Mediator complex subunit 12 (MED12) is a part of the mediator complex, which is believed to regulate transcription. MED12 is mutated at high frequency and with different mutation frequencies in uterine fibroids and breast fibroadenomas of different populations. This study aimed to analyze MED12 mutations in Senegalese population. MED12 was sequenced in the tumoral tissues and blood samples of Senegalese women with uterine fibroids or breast fibroadenomas. Surveyor software version 5.0.1, DnaSP version 5.10, MEGA version 6.06 and Arlequin version 3.5.1.3 were used to determine the level of mutations and genetics parameters.
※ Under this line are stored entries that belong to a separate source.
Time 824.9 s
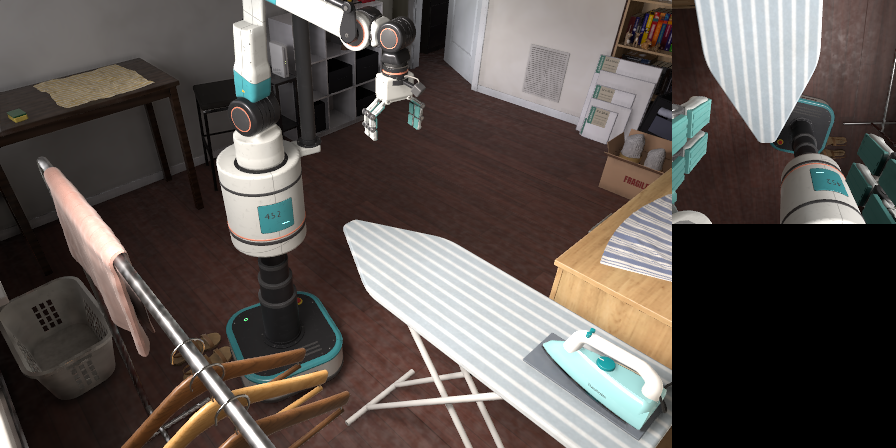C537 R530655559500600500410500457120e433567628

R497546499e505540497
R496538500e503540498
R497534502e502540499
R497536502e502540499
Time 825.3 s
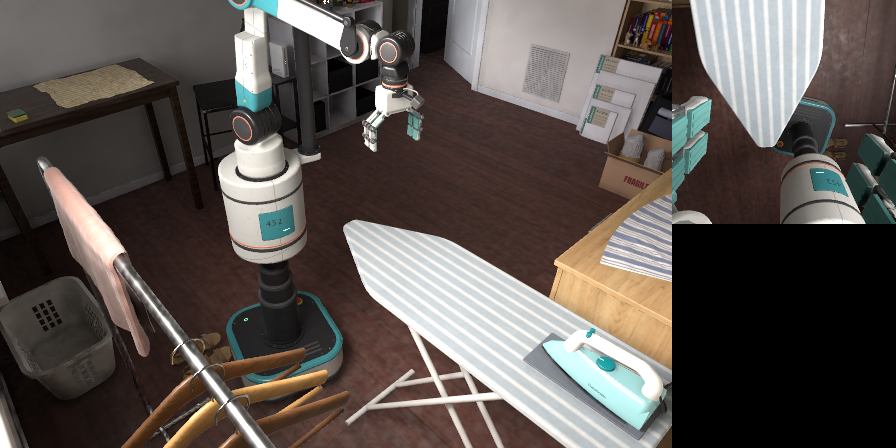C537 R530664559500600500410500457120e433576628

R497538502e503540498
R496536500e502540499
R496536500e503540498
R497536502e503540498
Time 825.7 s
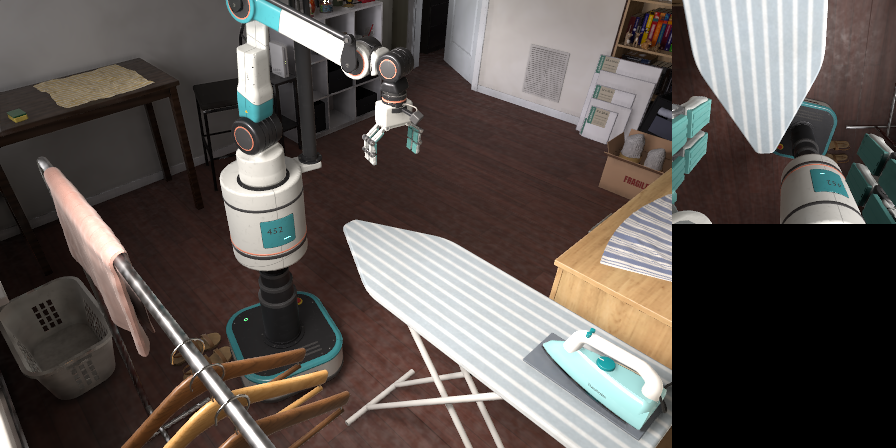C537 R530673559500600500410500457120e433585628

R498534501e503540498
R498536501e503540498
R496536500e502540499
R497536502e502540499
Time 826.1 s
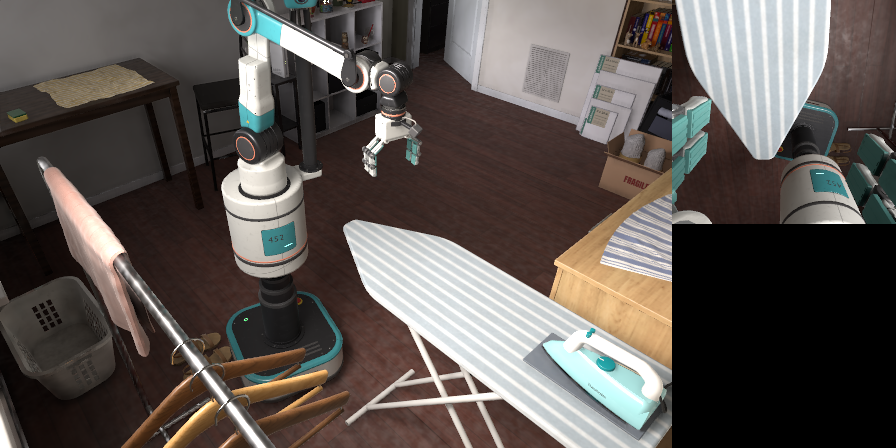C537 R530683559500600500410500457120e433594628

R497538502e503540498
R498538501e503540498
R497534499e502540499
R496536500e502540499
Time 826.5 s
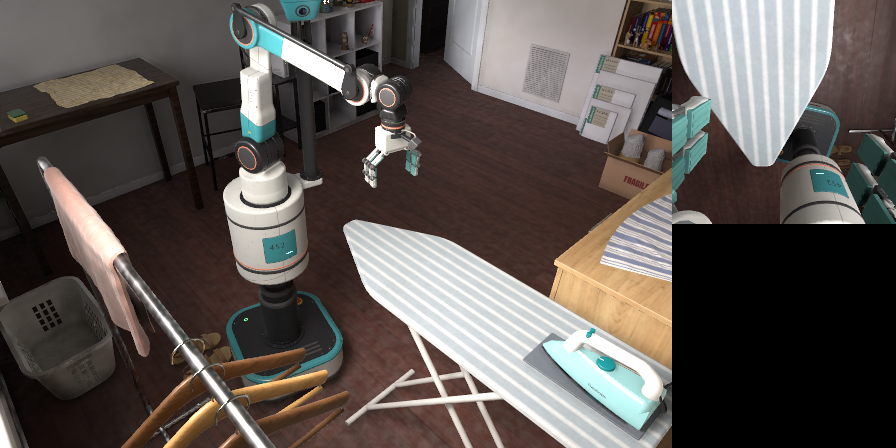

Our results showed the presence of variants in the tumoral tissues only, with most of them being heterozygous single nucleotide polymorphisms. Deletion in polyA tail was identified for the first time in the studied population. Data also showed that MED12 exon 2 was under positive selection in case of uterine fibroids and breast fibroadenomas. The variants frequencies were not similar to those found in the Finnish or Southern United States populations for cases of uterine fibroids, and to Japanese population for cases of breast fibroadenomas. These results suggest that MED12 variants could contribute to the development of uterine fibroids and breast fibroadenomas. The present study contributes to the current information on MED12 variations in different populations and may aid in the development of personalized diagnoses for patients with uterine fibroids or breast fibroadenomas in the future.